Inter- and Intra-Rater Reliability of a Wearable Inertial Sensor for Spatiotemporal Gait Assessment in Stroke Survivors

Introduction and Rationale Stroke survivors commonly experience sensorimotor sequelae that heavily compromise walking patterns, typically presenting reduced speed, lower cadence, shortened step length, and prolonged double-support time. Objective quantification of these spatiotemporal parameters is critical to direct therapeutic goals and evaluate rehabilitation outcomes. To overcome the financial and logistical barriers of traditional motion laboratories, wearable inertial measurement units (IMUs) are increasingly proposed due to their portability and ease of use. However, substantial heterogeneity in sensor configurations and algorithms necessitates population-specific metric validation. The Baiobit® system is an emerging commercial IMU that integrates a triaxial accelerometer, gyroscope, and magnetometer operating at 200 Hz to estimate gait metrics via internal event-detection algorithms. To date, no study has established its measurement consistency and repeatability specifically for stroke survivors.

Study Population and Eligibility Participants were recruited via convenience sampling from the outpatient database at Neuron Clinics in Madrid, Spain. To ensure safety and protocol compliance, strict eligibility criteria were applied: Inclusion Criteria: (1) Adults aged 18 to 85 years; (2) a confirmed diagnosis of ischemic or hemorrhagic stroke with a time since onset $> 1$ month; (3) ability to ambulate independently (Functional Ambulation Categories FAC > 4) regardless of foot-up orthosis use; (4) capacity to walk 10 meters without stopping and repeat the trial six times across the protocol; and (5) cognitive ability to understand instructions and provide written informed consent. Exclusion Criteria: (1) Medical instability or acute conditions comprising gait safety; (2) concomitant neurological conditions other than stroke; (3) severe musculoskeletal disorders interfering with locomotion; (4) visual or auditory deficits severely impairing balance; (5) recent use of medications affecting gait or postural control (e.g., benzodiazepines, antipsychotics, or opioids); and (6) pregnancy. Randomization and Blinding Protocols To control for sequence and order biases, a 1:1 block randomization scheme was generated using a digital tool (randomizer.org) to determine the evaluation sequence between the two raters. Blinding was coordinated by a third independent researcher who managed the logistical workflows, handled independent password-protected software accounts for each rater, and exported raw data to a masked master database.
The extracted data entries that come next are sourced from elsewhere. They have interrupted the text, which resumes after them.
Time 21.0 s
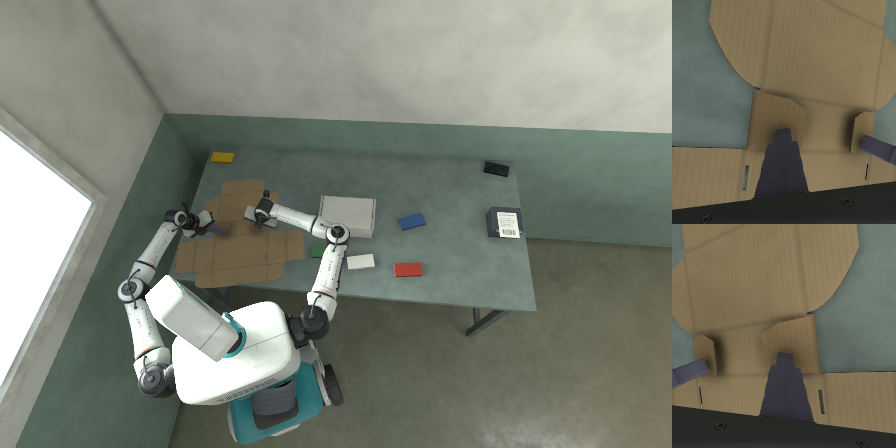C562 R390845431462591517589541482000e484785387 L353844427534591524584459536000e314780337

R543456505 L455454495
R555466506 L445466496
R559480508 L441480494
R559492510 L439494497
This design strictly prevented the two evaluators from assessing participants simultaneously or accessing each other's data records.

Experimental Procedures The data collection protocol spanned two distinct evaluation sessions scheduled 24 to 48 hours apart to minimize clinical fluctuations while preventing recall bias. Familiarization: In the first session, after formal enrollment and collection of sociodemographic data, participants were familiarized with the environment, and the 10-meter walkway was demonstrated. Sensor Placement: The Baiobit® sensor was securely mounted on the sacral region corresponding to the S1-S2 vertebrae using the manufacturer's adjustable elastic belt. Data Acquisition: Participants performed three 10-meter walking trials at their comfortable, self-selected pace per evaluator. The first assigned evaluator positioned the sensor, acquired the recordings, and completely removed the device. Rest Period: A mandatory 10-minute seated rest period was enforced between evaluators to mitigate fatigue effects. Replication: The second evaluator repeated the exact preparation, placement, and trial recording steps. This identical sequence was replicated during the second session under unvaried environmental conditions.
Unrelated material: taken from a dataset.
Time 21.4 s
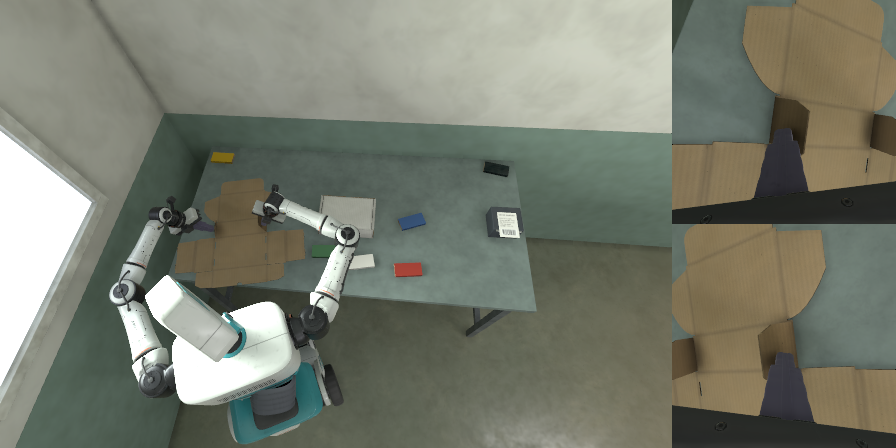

Outcome Measures and Biomechanical Variables Spatiotemporal gait variables were recorded bilaterally by the sensor software algorithms, capturing: gait speed (m/s), cadence (steps/min), step and stride lengths (m), percentages (%) of stance and swing phases, single-leg and double-leg stance durations, and propulsion metrics. Statistical Analysis PlanData normality was verified using the Shapiro-Wilk test. Continuous demographics are reported as mean and standard deviation (SD). Relative reliability was analyzed using Intraclass Correlation Coefficients (ICCs) with 95% confidence intervals (95% CIs). A two-way mixed-effects consistency model was selected for intra-rater reliability, and a two-way random-effects absolute agreement model was utilized for inter-rater reliability. Absolute reliability and precision were quantified calculating the Standard Error of Measurement. The Minimal Detectable Change was calculated to define the true clinical change threshold. Bland-Altman plotting was performed to identify systematic biases and calculate the limits of agreement (LoA).